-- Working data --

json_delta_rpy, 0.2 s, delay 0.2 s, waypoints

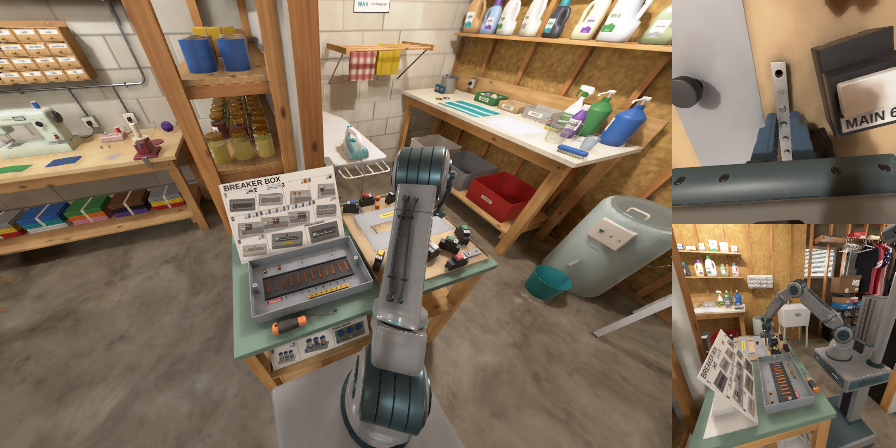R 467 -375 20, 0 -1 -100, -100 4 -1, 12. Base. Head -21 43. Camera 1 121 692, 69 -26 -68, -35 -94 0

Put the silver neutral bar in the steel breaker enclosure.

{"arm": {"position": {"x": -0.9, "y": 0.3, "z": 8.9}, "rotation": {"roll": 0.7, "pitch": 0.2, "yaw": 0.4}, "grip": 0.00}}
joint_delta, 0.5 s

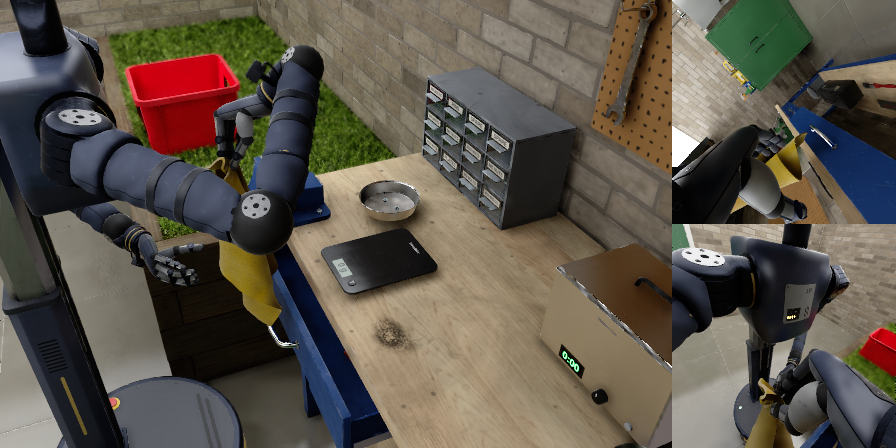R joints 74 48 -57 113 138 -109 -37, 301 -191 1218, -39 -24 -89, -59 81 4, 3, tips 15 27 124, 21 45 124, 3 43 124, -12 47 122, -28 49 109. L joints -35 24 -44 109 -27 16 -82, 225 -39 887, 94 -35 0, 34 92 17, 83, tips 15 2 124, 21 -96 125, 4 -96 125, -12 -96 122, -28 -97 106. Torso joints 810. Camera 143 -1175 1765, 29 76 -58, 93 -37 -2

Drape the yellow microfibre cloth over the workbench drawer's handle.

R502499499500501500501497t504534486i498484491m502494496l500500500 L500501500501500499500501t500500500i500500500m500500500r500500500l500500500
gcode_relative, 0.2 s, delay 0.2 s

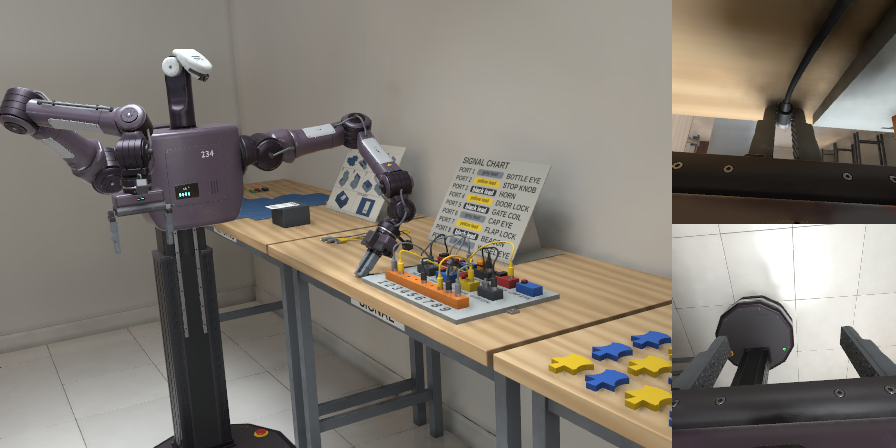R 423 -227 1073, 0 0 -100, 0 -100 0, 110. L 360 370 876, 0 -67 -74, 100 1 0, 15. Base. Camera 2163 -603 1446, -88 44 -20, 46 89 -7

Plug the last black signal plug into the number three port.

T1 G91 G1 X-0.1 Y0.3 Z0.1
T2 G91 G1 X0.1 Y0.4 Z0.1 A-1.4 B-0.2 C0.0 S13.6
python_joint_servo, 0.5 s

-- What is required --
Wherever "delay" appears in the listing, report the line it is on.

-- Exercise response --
json_delta_rpy, 0.2 s, delay 0.2 s, waypoints
gcode_relative, 0.2 s, delay 0.2 s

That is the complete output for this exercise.